Quantgen use-case

[jeromekelleher]

Following a similar pattern to the popgen use-case (#8) we'd like to situate and illustrate the quantitative genetics part of sgkit. Here's a rough structure to get started (paragraphs)

1. Who are the target audience (i.e., what is quantgen?), what do they do, and what tools do they use to do it? What are the limitations of these tools?
2. Sketch of sgkit's quantitative genetics API
3. Example of doing something useful with (a subset of) the pedigree methods (mixed ploidy?)
4. Example of doing something useful with the genomics methods (e.g. GRM?)

For 3 and 4 we want to be quite concrete, using a specific dataset and given precise numbers about file sizes and times it takes to run specific methods (if applicable, we can mention the time it takes to do the same thing in some other tool?). Similarly to #8 it would be nice if the analysis could go into a notebook that we store in this repo and which we could make available as supplementary material (as PDF). I don't think we need to make these notebooks strictly "runnable" though, so I think it's OK if the datasets used aren't freely available.

I don't really know any open datasets that might be appropriate - I'm hoping @timothymillar might have some suggestions.

Does this outline seem sensible to you @timothymillar?

[timothymillar]

This looks good @jeromekelleher. Seeing it sketched out like this makes me think that a story around genomic prediction via (G)BLUP would be ideal. This would tie in the pedigree (inverse) relationship matrix with the GRM. However, we don't have a BLUP LMM implementation yet... I think we could get a simple implementation going without too much hassle using da.linalg.solve but it may not be the most performant. With or without a BLUP method, the focus should still be on kinship/relationship matrices.

The largest publicly available (diploid) pedigrees I know of are published by Cleveland et al 2012 (6473 individuals) and Bérénos et al 2014 (6740 individuals) so not exactly huge. However, these datasets are particularly good for examples as they also include genotypes for (a subset of) samples in addition to trait and heritability estimates. There are also a few simulated pedigrees around, e.g. Habier et al 2013 who simulated pedigree and marker data to investigate BLUP methods.

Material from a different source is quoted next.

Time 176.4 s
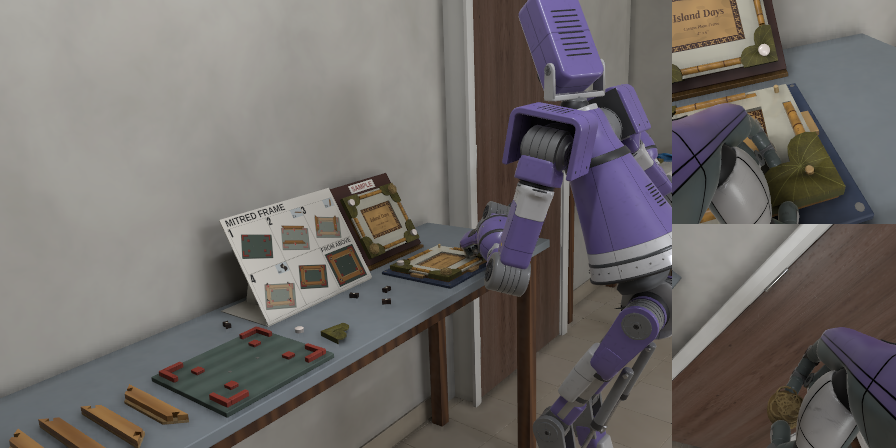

I'm not aware of any large publicly available polyploid pedigrees. However, polyploidy should have little effect on method performance and we can easily mock it using a diploid pedigree. I'll keep hunting for more examples. I agree that the data don't need to be freely available, but it would be preferable.

[jeromekelleher]

Sounds great @timothymillar! I don't think we need to use huge datasets for every example - I think diversity across different types of data and organisms is more useful really.

[timothymillar]

@jeromekelleher After reading your distributed computing blurb, I've been re-considering how we can do chunked computation of pedigree kinship/relationship matrices. I have some rough code that works, although the performance (real time) isn't great (dicts slow down numba quite a bit). It does help with memory usage though and I can calculate individual chunks from kinship matrices that are too large to fit in RAM. Both memory usage and compute time depend on the pedigree structure.

I personally think it would add value to the paper if we can demonstrate chunked/distributed computation of both genomic and pedigree relationship matrices. But, the code is quite complex so I'd like a second opinion before perusing it much further.

[jeromekelleher]

I think we should be driven by applications @timothymillar - if we don't have any pedigrees that we are currently using that require going "distributed" then I think it's fine to assume single machine for now. Do we make any hard assumptions in our API that would preclude later generalisations to multi-node?

[timothymillar]

That's a reasonable approach. There are no blockers with the current API although I'd probably require that a pedigree is already sorted to use chunking, it simplifies things a lot.

[jeromekelleher]

SGTM. We could add a sentence or two discussing this to the paper? Saying we assume stuff is in-core at the moment, but there's a clear path to scaling out, if the need arises (if working with, e.g., the BALSAC pedigree?